The log consists of the contributions each word has made. And by allowing constructions to have access to this log, the parser can tackle the two problems posed by ellipsis:
1. Similarity
7 and 8 are different words, but the contributions they make are quite similar: they invoke the same constructions (nom, gen, acc, ... — all cases) but provide different arguments to them: one creates a frame whose type is 7, another — the same with 8. So I infer that two contributions are similar if they contribute to the same construction and supply same kinds of arguments.
2. Repetition
The parser knows it's processing ellipsis. It knows where the ellipsis starts (in opinion of others) and ends (8). It has found the similar fragments in the previous clause (in the opinion of some and 7). Now it just has to look at the contribution history, find everything in between those two similar fragments and insert it between in opinion of others and 8. The copying happens upon encountering 8 after "—", and the own contribution of 8 is nicely integrated into the environment set by the copied history (e.g. it completes the noun of nom construction, whose head was set by copied went).

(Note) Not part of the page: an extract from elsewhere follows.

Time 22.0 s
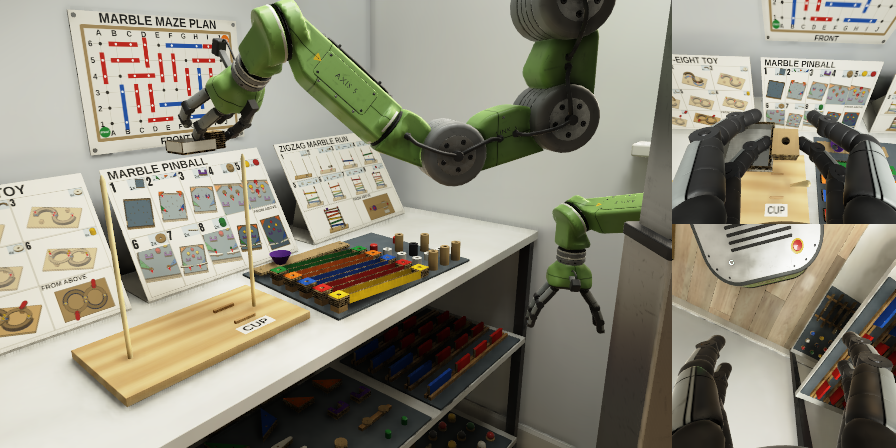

Intermediate representation
OK, now we have two went next situations, but only one of them was fully expressed in Russian. And we should do the same in translation. So we have to mark the copy in a special way. In the semantic model we have no contributions, we have only frames and assignments to their properties. Hence we should mark the effects of the copied contributions, i.e. the assignments they add.
For this I've introduced a notion of scope into the semantic model. A scope is just a frame that plays a special role during parsing. Which special role — depends on the frame and its attributes. Important is that it's activated at one moment and deactivated at another moment, with arbitrarily many assignments made in between. In the semantic log this is written as [X] ... [/X] where X is the scope frame and ... stands for the assignments.

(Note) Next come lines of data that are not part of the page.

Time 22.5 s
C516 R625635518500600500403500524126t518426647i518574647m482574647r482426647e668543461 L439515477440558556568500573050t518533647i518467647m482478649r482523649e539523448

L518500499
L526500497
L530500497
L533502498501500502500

I plan to use scopes for many more things, mostly of meta-linguistic kind: separating paragraphs, reflecting the markup, etc. Using it with ellipsis is simple. You just create a frame, say its type is ellipsis, activate it, do the whole contribution copying process (which surely adds some assignments) and deactivate it. Thus you get the nice clear separation of what's said and what's inferred:
A.type=OPINION
#1.opinion_of=A
B.type=SOME
A.arg1=B
#1.time=PAST
C.type=COME_SCALARLY
C.order=AFTER
C.arg1=D
D.type=7
D.number=true
#1.but=#2
--
A.type=OPINION
#2.opinion_of=A
B.type=OTHERS
A.arg1=B
C.type=ellipsis
[C]
D.type=COME_SCALARLY
D.order=AFTER
[/C]
D.arg1=E
E.type=8
E.number=true
Generator
Getting the generator to work is not interesting at all. It's just a matter of adding another condition, given that I mock the generation throughout anyway.
After writing all this I've suddenly thought that well, this is great, but possibly unnecessary. Maybe the right way is not to replicate the history but just mark the whole second clause situation as ellipsis, parse only what's in the text, attach it somewhere and assume that the inference engine (mocked) should be responsible for inferring the went next part. But I don't have enough data yet to make a choice.